November 17, 2023 at 09:02AM
At Black Hat Europe, senior staff engineer Allyn Stott from Airbnb will discuss the need for a proactive approach in detecting and responding to modern attackers. Stott emphasizes the importance of involving the entire organization and aligning skill sets during the design and development phase. He suggests considering third-party security operations centers (SOCs) for support during the product building phase. Finally, Stott highlights the significance of using metrics to evaluate and report the program’s performance.
The key takeaways from the meeting notes are as follows:
1. A robust and comprehensive detection and response program is essential for combating modern attackers.
2. Challenges such as alert fatigue, costly tools, talent acquisition difficulties, and an overworked team hinder progress.
3. The focus should shift from reactive to proactive detection and response.
4. It is important to shift the focus from technology tools and vendors to the capabilities of the security team.

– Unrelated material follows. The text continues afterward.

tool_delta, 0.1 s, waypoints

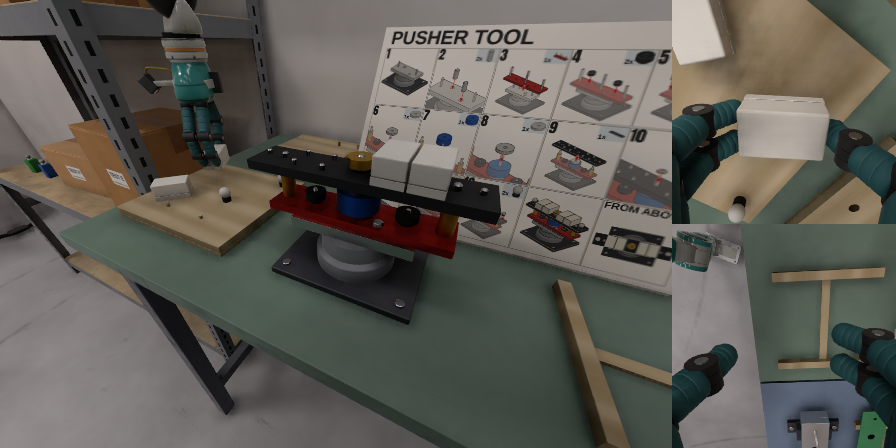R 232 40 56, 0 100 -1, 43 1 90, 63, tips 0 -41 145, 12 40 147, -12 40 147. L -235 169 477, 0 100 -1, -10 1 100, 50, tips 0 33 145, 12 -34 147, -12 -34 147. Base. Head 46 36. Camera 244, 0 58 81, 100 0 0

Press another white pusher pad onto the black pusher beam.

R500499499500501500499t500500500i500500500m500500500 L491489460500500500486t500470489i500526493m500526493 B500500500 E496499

5. Collaboration and alignment with other teams in the organization is crucial for a modern detection and response approach.
6. The implementation of threat detection and response modernization should involve four phases: assessment, design and development, buying and product building, and evaluation and reporting.

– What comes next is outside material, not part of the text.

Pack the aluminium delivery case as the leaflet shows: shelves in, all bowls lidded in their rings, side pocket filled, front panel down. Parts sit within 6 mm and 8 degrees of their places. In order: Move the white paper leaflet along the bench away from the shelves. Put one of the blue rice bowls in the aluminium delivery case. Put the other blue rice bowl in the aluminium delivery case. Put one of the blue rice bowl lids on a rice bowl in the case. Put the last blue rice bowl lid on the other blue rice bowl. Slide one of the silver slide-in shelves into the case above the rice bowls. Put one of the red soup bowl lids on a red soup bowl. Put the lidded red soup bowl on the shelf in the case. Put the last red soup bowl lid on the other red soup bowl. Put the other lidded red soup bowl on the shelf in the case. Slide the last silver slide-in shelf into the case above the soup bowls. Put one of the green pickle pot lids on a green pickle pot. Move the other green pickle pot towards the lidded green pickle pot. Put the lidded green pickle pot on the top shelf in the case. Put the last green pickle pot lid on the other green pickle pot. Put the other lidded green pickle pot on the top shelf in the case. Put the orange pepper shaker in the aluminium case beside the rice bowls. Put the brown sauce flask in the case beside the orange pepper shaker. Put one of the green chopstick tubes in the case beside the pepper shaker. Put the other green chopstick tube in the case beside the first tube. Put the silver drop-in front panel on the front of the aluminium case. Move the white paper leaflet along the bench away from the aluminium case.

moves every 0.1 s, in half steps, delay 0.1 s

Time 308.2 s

7. Understanding and aligning skill sets are crucial to avoid building tools beyond the team’s capabilities.
8. Consider bringing in a third-party SOC to build the program while still being operational.
9. Metrics that tell a story about the program’s performance are important for evaluation and reporting.
10. Tying metrics to top threats, environments at risk, and incident trends will help in securing funding and additional headcount for the program.